We do not sell your data. We do not share your data for advertising. We share data only in these limited cases:

  • Cloudflare — our infrastructure provider for compute (Workers), storage (R2, KV), and vector search (Vectorize). Cloudflare processes your data as a data processor on our behalf.
  • Google Gemini API — document content is sent for categorization and knowledge graph building. This data is used for processing only and is not used by Google to train Gemini models under our API agreement.
  • AI model providers — when your agent generates a response, conversation context is sent to the AI provider you have configured (e.g., OpenAI, Anthropic, Google). Each provider's own privacy policy governs their handling of that data.
  • Messaging platforms — messages are delivered through the channels you connect (Telegram, WhatsApp, Instagram, Messenger). Those platforms receive message content as part of normal delivery.
  • Legal requirements — we may disclose data if required by law, court order, or to protect the rights and safety of our users.

6. Your Rights

You are in control of your data. Here is what you can do:

  • Access — view all data associated with your account and organization directly from the platform dashboard.
  • Correct — update your account information at any time from your profile settings.
  • Delete — remove uploaded documents, agents, and conversation history from within the platform. Deleted data is purged from active storage within 30 days.
  • Export — request an export of your data by contacting us at support@chatcup.ai. We will provide it in a machine-readable format within 30 days.
  • Delete your account — you can close your account from settings. This will permanently delete your organization's data, including all agents, documents, conversations, and configurations. This action cannot be undone.
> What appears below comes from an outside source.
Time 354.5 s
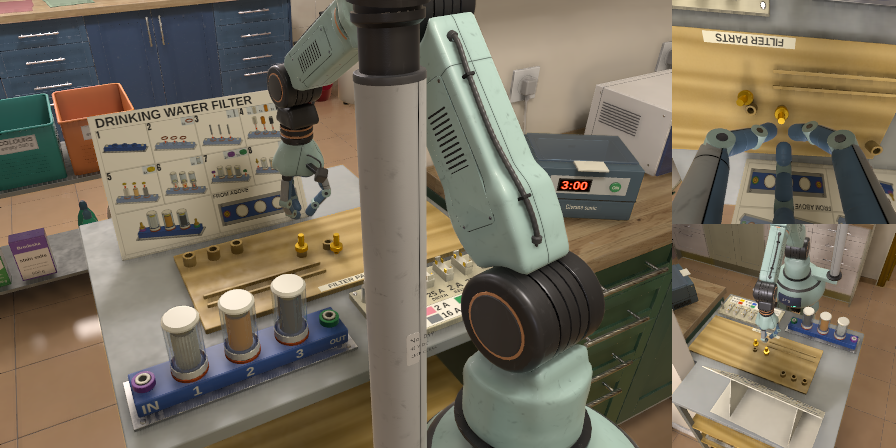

If you are located in the European Economic Area (EEA), UK, or California, you may have additional rights under GDPR or CCPA. Contact us to exercise those rights.

7. Cookies & Analytics

We use a minimal set of cookies:

  • Session cookies — required to keep you logged in. These expire when you close your browser or after a period of inactivity.
  • Authentication tokens — stored securely to maintain your session across requests. These are HTTP-only and cannot be accessed by JavaScript.

We do not use third-party advertising cookies or tracking pixels. Any analytics we collect are aggregated and used solely to understand how the platform is being used so we can improve it.

8. Changes to This Policy

We may update this policy from time to time. When we make significant changes, we will notify you by email or with a notice inside the platform before the changes take effect. The "Last updated" date at the top of this page always reflects the most recent version.

Continuing to use ChatCup after changes are posted means you accept the updated policy. If you disagree with a change, you can close your account before it takes effect.

9. Contact Us

If you have any questions, requests, or concerns about this Privacy Policy or how we handle your data, please reach out:

Email: support@chatcup.ai
Website: chatcup.ai

We aim to respond to all privacy-related inquiries within 5 business days.